Frente a la Teoría pura del Derecho de Kelsen, el Derecho se convierte en impuro, pues no solo se tiene en cuenta el razonamiento abstracto sobre el texto de la ley, sino que toma en cuenta valoraciones sobre los elementos proporcionados por otras disciplinas, que integran las llamadas premisas extrasistemáticas y sirve también para la creación de la ley.

Finalmente, el Derecho deja de ser solo coercitivo y adquiere un carácter funcional, preventivo y restaurador, de recomposición de la convivencia y de las relaciones humanas. Importa el arrepentimiento, el diálogo y la mediación como instrumentos de restauración de la dignidad humana. El valor de una sentencia no solo se mide en abstracto, sino también por sus efectos y consecuencias sociales.

Sospecho que todo es inútil fuera de esta concepción, que representa lo más avanzado en el pensamiento del mundo occidental. Si logramos la penetración de estas ideas en nuestra cultura jurídica será muy fácil organizar la Administración de Justicia. Se abrirá paso sin más dificultades la añorada voluntad política de reforma, pues no existirán motivos, justificados o inconfesables, para no desear su eficacia.

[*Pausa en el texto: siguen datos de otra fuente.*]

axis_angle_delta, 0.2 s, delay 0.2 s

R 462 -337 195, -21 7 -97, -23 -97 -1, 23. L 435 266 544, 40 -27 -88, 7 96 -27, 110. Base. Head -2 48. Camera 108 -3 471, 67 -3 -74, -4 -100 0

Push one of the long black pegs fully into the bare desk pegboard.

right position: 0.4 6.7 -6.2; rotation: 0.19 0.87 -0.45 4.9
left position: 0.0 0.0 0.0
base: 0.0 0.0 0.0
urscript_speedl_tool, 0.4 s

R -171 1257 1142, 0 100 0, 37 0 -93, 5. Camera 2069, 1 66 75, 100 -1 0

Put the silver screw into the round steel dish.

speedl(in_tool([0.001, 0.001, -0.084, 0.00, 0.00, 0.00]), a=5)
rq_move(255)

En el caso de que no sea así, estamos condenados a pervivir en una ineficacia del sistema judicial y en una doble moral del sistema jurídico cada vez más llamativa y a buscar consuelo en el realismo jurídico. Sí: a consolarnos pensando, como dice el sociólogo norteamericano Duncan Kennedy, que la sociedad siempre necesita a los jueces, porque necesita hacerse la ilusión de que la justicia existe.